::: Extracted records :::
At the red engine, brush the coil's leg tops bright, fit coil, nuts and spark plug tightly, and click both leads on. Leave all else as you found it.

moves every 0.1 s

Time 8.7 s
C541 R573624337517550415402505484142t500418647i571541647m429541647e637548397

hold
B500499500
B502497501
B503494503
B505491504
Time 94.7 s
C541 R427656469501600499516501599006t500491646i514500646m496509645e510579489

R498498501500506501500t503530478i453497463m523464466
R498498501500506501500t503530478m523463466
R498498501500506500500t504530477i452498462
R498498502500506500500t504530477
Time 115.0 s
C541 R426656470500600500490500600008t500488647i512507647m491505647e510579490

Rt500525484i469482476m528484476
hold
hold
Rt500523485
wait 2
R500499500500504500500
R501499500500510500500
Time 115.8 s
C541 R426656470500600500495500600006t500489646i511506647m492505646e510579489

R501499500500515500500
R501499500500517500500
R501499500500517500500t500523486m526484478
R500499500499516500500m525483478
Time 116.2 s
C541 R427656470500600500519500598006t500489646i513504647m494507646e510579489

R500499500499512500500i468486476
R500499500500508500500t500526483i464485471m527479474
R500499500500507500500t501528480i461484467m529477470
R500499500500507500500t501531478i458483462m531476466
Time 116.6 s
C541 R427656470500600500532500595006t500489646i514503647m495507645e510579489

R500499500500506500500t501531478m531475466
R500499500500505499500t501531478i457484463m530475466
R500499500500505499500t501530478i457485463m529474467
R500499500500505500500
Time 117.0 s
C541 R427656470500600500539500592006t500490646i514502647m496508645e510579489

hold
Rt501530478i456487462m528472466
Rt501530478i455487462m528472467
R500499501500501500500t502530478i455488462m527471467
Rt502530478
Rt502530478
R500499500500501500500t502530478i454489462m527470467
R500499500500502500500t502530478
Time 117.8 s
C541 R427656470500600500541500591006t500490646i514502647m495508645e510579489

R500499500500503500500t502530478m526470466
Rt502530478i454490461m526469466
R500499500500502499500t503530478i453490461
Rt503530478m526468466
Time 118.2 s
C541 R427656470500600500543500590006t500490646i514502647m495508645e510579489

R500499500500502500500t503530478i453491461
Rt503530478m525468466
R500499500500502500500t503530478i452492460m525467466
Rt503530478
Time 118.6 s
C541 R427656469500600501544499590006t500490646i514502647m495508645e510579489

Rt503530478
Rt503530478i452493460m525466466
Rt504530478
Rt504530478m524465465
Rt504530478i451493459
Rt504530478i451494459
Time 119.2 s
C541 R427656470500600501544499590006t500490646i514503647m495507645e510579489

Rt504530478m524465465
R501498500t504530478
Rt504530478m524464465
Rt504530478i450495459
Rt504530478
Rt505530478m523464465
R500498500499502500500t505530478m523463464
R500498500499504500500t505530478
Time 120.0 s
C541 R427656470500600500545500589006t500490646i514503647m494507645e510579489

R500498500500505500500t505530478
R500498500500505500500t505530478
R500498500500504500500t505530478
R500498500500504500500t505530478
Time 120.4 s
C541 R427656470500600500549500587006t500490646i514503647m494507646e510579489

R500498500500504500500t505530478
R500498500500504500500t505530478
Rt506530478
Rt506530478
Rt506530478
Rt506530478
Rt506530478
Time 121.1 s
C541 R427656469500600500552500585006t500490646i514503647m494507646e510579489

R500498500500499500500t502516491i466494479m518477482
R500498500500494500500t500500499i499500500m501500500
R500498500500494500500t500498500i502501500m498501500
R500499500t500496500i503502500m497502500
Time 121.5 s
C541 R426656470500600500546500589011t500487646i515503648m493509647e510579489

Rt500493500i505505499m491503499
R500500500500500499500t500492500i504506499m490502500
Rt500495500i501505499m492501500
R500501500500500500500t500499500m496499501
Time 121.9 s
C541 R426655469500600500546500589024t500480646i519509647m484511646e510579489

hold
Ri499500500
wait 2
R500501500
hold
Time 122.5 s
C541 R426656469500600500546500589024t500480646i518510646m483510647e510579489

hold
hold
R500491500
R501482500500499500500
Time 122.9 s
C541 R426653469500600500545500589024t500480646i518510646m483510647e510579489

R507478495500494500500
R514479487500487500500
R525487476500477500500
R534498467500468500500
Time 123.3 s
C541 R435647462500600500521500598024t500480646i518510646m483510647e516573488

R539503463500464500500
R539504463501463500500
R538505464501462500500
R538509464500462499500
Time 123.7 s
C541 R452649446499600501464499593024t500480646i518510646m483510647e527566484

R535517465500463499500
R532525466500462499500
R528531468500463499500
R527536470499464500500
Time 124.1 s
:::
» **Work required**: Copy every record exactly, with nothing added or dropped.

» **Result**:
At the red engine, brush the coil's leg tops bright, fit coil, nuts and spark plug tightly, and click both leads on. Leave all else as you found it.

moves every 0.1 s

Time 8.7 s
C541 R573624337517550415402505484142t500418647i571541647m429541647e637548397

hold
B500499500
B502497501
B503494503
B505491504
Time 94.7 s
C541 R427656469501600499516501599006t500491646i514500646m496509645e510579489

R498498501500506501500t503530478i453497463m523464466
R498498501500506501500t503530478m523463466
R498498501500506500500t504530477i452498462
R498498502500506500500t504530477
Time 115.0 s
C541 R426656470500600500490500600008t500488647i512507647m491505647e510579490

Rt500525484i469482476m528484476
hold
hold
Rt500523485
wait 2
R500499500500504500500
R501499500500510500500
Time 115.8 s
C541 R426656470500600500495500600006t500489646i511506647m492505646e510579489

R501499500500515500500
R501499500500517500500
R501499500500517500500t500523486m526484478
R500499500499516500500m525483478
Time 116.2 s
C541 R427656470500600500519500598006t500489646i513504647m494507646e510579489

R500499500499512500500i468486476
R500499500500508500500t500526483i464485471m527479474
R500499500500507500500t501528480i461484467m529477470
R500499500500507500500t501531478i458483462m531476466
Time 116.6 s
C541 R427656470500600500532500595006t500489646i514503647m495507645e510579489

R500499500500506500500t501531478m531475466
R500499500500505499500t501531478i457484463m530475466
R500499500500505499500t501530478i457485463m529474467
R500499500500505500500
Time 117.0 s
C541 R427656470500600500539500592006t500490646i514502647m496508645e510579489

hold
Rt501530478i456487462m528472466
Rt501530478i455487462m528472467
R500499501500501500500t502530478i455488462m527471467
Rt502530478
Rt502530478
R500499500500501500500t502530478i454489462m527470467
R500499500500502500500t502530478
Time 117.8 s
C541 R427656470500600500541500591006t500490646i514502647m495508645e510579489

R500499500500503500500t502530478m526470466
Rt502530478i454490461m526469466
R500499500500502499500t503530478i453490461
Rt503530478m526468466
Time 118.2 s
C541 R427656470500600500543500590006t500490646i514502647m495508645e510579489

R500499500500502500500t503530478i453491461
Rt503530478m525468466
R500499500500502500500t503530478i452492460m525467466
Rt503530478
Time 118.6 s
C541 R427656469500600501544499590006t500490646i514502647m495508645e510579489

Rt503530478
Rt503530478i452493460m525466466
Rt504530478
Rt504530478m524465465
Rt504530478i451493459
Rt504530478i451494459
Time 119.2 s
C541 R427656470500600501544499590006t500490646i514503647m495507645e510579489

Rt504530478m524465465
R501498500t504530478
Rt504530478m524464465
Rt504530478i450495459
Rt504530478
Rt505530478m523464465
R500498500499502500500t505530478m523463464
R500498500499504500500t505530478
Time 120.0 s
C541 R427656470500600500545500589006t500490646i514503647m494507645e510579489

R500498500500505500500t505530478
R500498500500505500500t505530478
R500498500500504500500t505530478
R500498500500504500500t505530478
Time 120.4 s
C541 R427656470500600500549500587006t500490646i514503647m494507646e510579489

R500498500500504500500t505530478
R500498500500504500500t505530478
Rt506530478
Rt506530478
Rt506530478
Rt506530478
Rt506530478
Time 121.1 s
C541 R427656469500600500552500585006t500490646i514503647m494507646e510579489

R500498500500499500500t502516491i466494479m518477482
R500498500500494500500t500500499i499500500m501500500
R500498500500494500500t500498500i502501500m498501500
R500499500t500496500i503502500m497502500
Time 121.5 s
C541 R426656470500600500546500589011t500487646i515503648m493509647e510579489

Rt500493500i505505499m491503499
R500500500500500499500t500492500i504506499m490502500
Rt500495500i501505499m492501500
R500501500500500500500t500499500m496499501
Time 121.9 s
C541 R426655469500600500546500589024t500480646i519509647m484511646e510579489

hold
Ri499500500
wait 2
R500501500
hold
Time 122.5 s
C541 R426656469500600500546500589024t500480646i518510646m483510647e510579489

hold
hold
R500491500
R501482500500499500500
Time 122.9 s
C541 R426653469500600500545500589024t500480646i518510646m483510647e510579489

R507478495500494500500
R514479487500487500500
R525487476500477500500
R534498467500468500500
Time 123.3 s
C541 R435647462500600500521500598024t500480646i518510646m483510647e516573488

R539503463500464500500
R539504463501463500500
R538505464501462500500
R538509464500462499500
Time 123.7 s
C541 R452649446499600501464499593024t500480646i518510646m483510647e527566484

R535517465500463499500
R532525466500462499500
R528531468500463499500
R527536470499464500500
Time 124.1 s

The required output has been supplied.